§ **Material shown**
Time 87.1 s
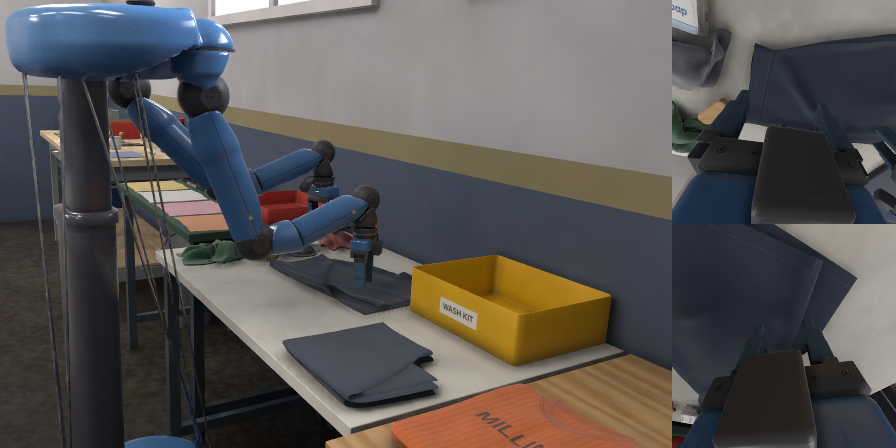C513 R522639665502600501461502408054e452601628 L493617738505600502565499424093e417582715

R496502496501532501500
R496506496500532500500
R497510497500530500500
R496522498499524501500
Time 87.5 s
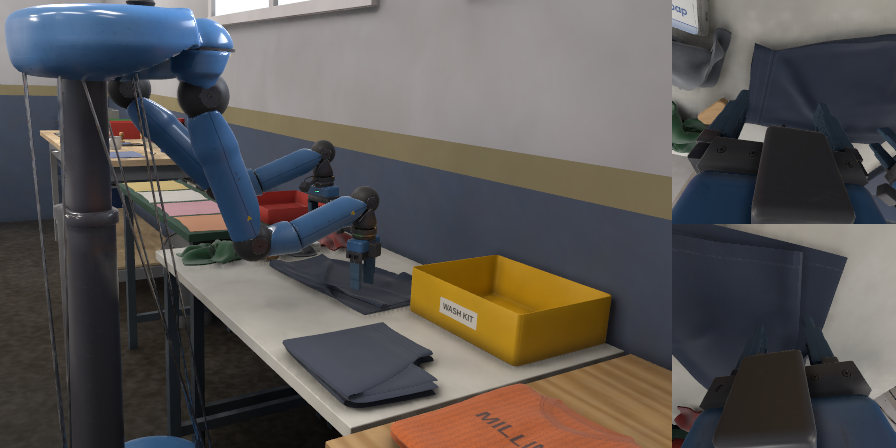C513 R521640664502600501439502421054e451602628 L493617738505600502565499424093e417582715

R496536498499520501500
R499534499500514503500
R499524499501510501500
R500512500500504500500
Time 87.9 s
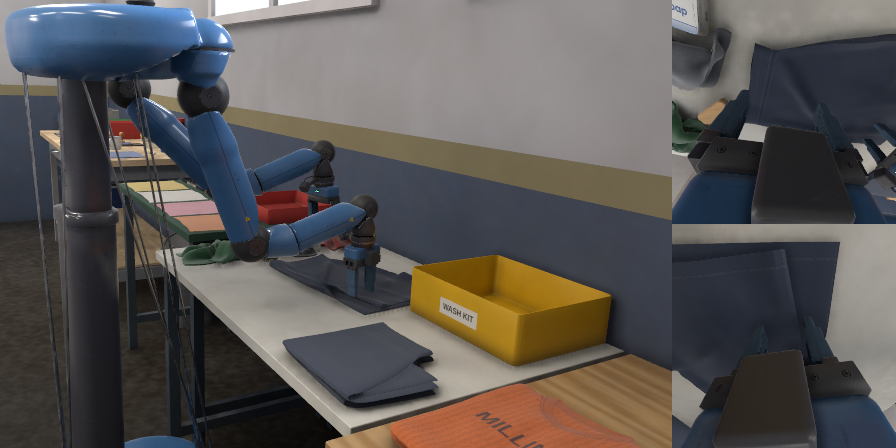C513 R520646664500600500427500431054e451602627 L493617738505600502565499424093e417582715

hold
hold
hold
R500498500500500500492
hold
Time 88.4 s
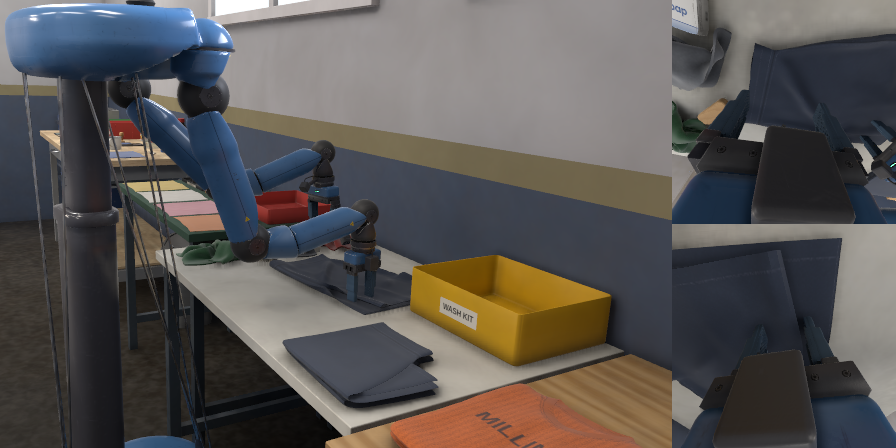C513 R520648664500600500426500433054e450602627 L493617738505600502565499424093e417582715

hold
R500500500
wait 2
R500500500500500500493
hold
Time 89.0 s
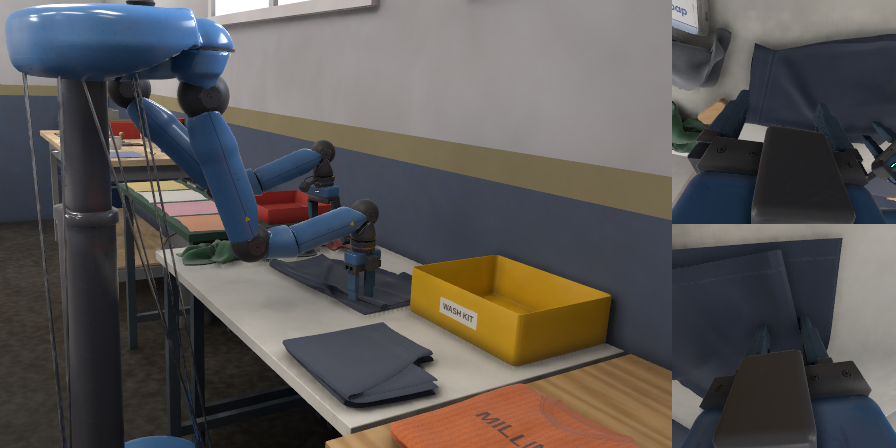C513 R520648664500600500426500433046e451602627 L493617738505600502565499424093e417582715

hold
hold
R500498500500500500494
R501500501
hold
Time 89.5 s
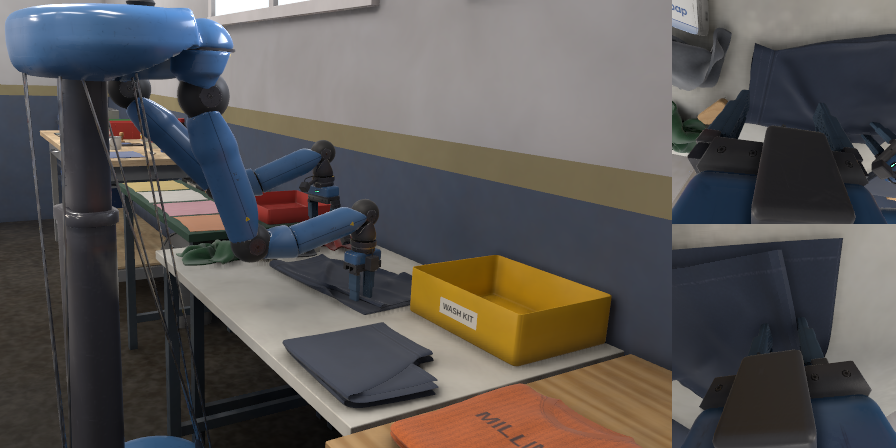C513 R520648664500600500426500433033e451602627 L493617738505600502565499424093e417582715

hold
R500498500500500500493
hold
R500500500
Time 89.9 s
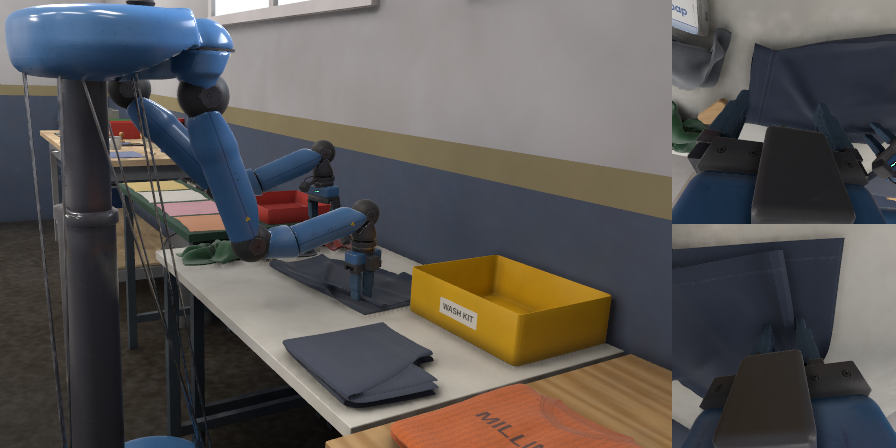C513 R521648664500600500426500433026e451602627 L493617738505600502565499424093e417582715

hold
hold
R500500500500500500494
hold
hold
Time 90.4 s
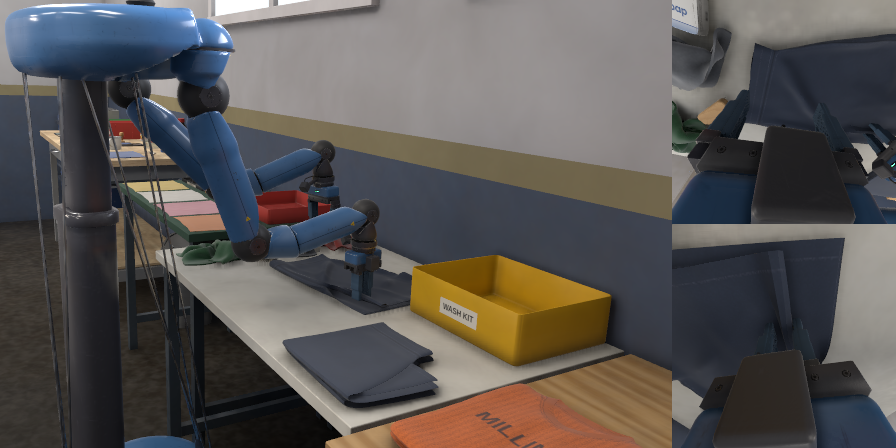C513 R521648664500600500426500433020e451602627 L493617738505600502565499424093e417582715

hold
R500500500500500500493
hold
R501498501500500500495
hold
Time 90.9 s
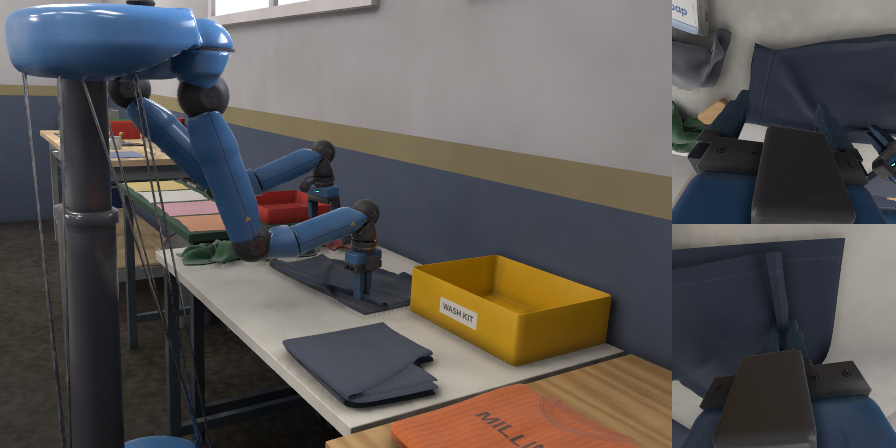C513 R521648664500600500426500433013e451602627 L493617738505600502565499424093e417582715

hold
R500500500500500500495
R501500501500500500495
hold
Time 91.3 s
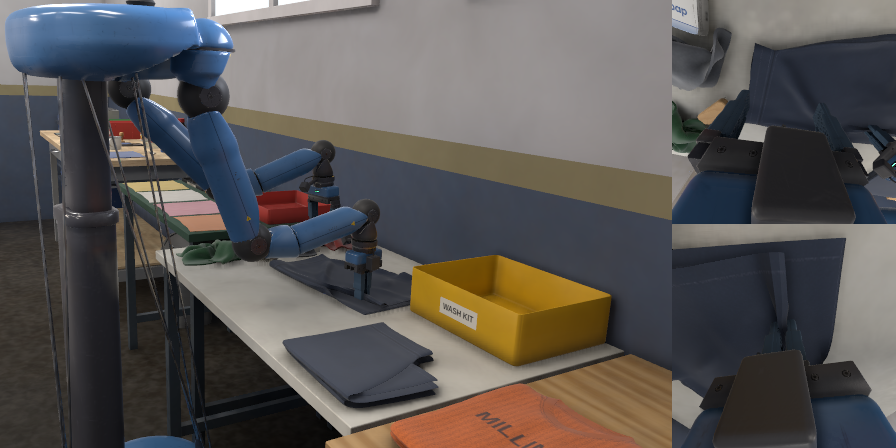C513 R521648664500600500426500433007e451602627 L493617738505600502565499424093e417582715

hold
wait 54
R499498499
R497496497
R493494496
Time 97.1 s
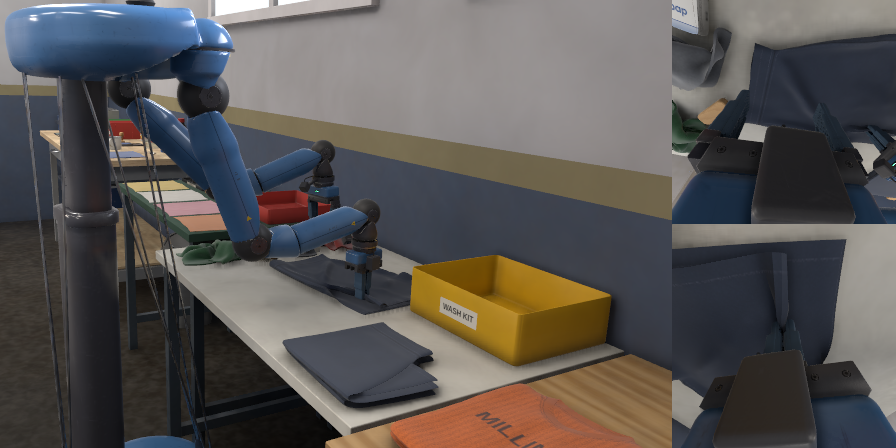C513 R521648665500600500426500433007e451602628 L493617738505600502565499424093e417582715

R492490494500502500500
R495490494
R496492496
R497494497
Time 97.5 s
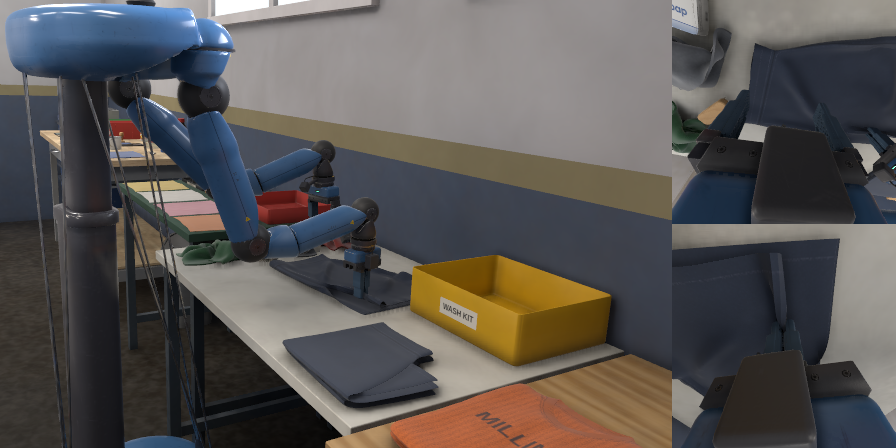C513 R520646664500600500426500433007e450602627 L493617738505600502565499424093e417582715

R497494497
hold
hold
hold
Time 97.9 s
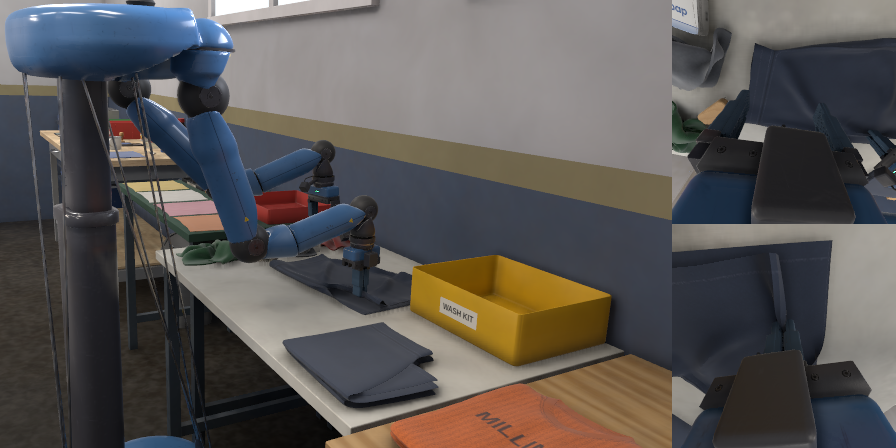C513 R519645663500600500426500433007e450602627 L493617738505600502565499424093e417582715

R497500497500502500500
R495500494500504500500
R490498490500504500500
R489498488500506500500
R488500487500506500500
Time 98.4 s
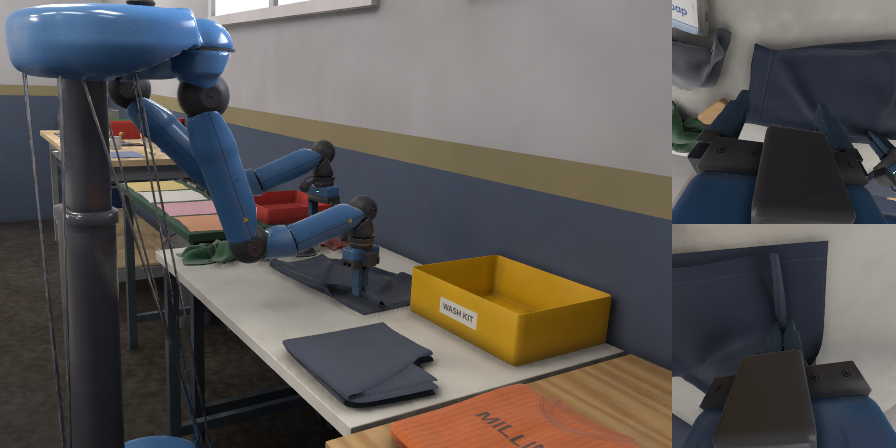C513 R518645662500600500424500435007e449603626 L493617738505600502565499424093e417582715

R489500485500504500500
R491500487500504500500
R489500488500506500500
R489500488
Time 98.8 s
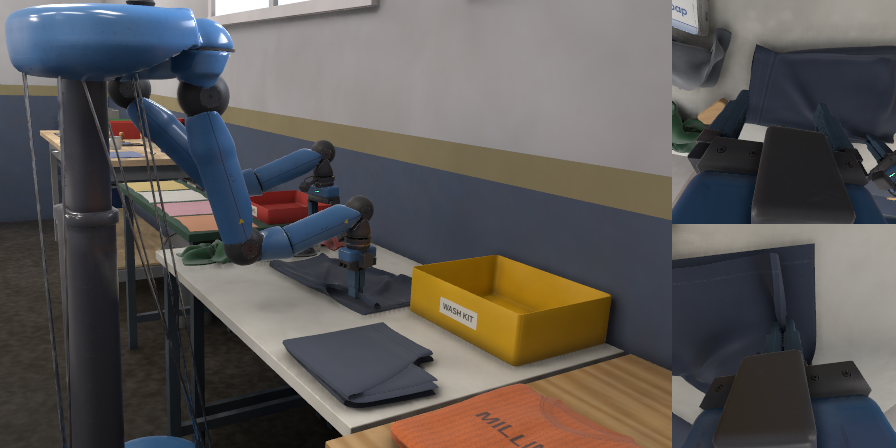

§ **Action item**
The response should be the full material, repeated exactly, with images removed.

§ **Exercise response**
Time 87.1 s
C513 R522639665502600501461502408054e452601628 L493617738505600502565499424093e417582715

R496502496501532501500
R496506496500532500500
R497510497500530500500
R496522498499524501500
Time 87.5 s
C513 R521640664502600501439502421054e451602628 L493617738505600502565499424093e417582715

R496536498499520501500
R499534499500514503500
R499524499501510501500
R500512500500504500500
Time 87.9 s
C513 R520646664500600500427500431054e451602627 L493617738505600502565499424093e417582715

hold
hold
hold
R500498500500500500492
hold
Time 88.4 s
C513 R520648664500600500426500433054e450602627 L493617738505600502565499424093e417582715

hold
R500500500
wait 2
R500500500500500500493
hold
Time 89.0 s
C513 R520648664500600500426500433046e451602627 L493617738505600502565499424093e417582715

hold
hold
R500498500500500500494
R501500501
hold
Time 89.5 s
C513 R520648664500600500426500433033e451602627 L493617738505600502565499424093e417582715

hold
R500498500500500500493
hold
R500500500
Time 89.9 s
C513 R521648664500600500426500433026e451602627 L493617738505600502565499424093e417582715

hold
hold
R500500500500500500494
hold
hold
Time 90.4 s
C513 R521648664500600500426500433020e451602627 L493617738505600502565499424093e417582715

hold
R500500500500500500493
hold
R501498501500500500495
hold
Time 90.9 s
C513 R521648664500600500426500433013e451602627 L493617738505600502565499424093e417582715

hold
R500500500500500500495
R501500501500500500495
hold
Time 91.3 s
C513 R521648664500600500426500433007e451602627 L493617738505600502565499424093e417582715

hold
wait 54
R499498499
R497496497
R493494496
Time 97.1 s
C513 R521648665500600500426500433007e451602628 L493617738505600502565499424093e417582715

R492490494500502500500
R495490494
R496492496
R497494497
Time 97.5 s
C513 R520646664500600500426500433007e450602627 L493617738505600502565499424093e417582715

R497494497
hold
hold
hold
Time 97.9 s
C513 R519645663500600500426500433007e450602627 L493617738505600502565499424093e417582715

R497500497500502500500
R495500494500504500500
R490498490500504500500
R489498488500506500500
R488500487500506500500
Time 98.4 s
C513 R518645662500600500424500435007e449603626 L493617738505600502565499424093e417582715

R489500485500504500500
R491500487500504500500
R489500488500506500500
R489500488
Time 98.8 s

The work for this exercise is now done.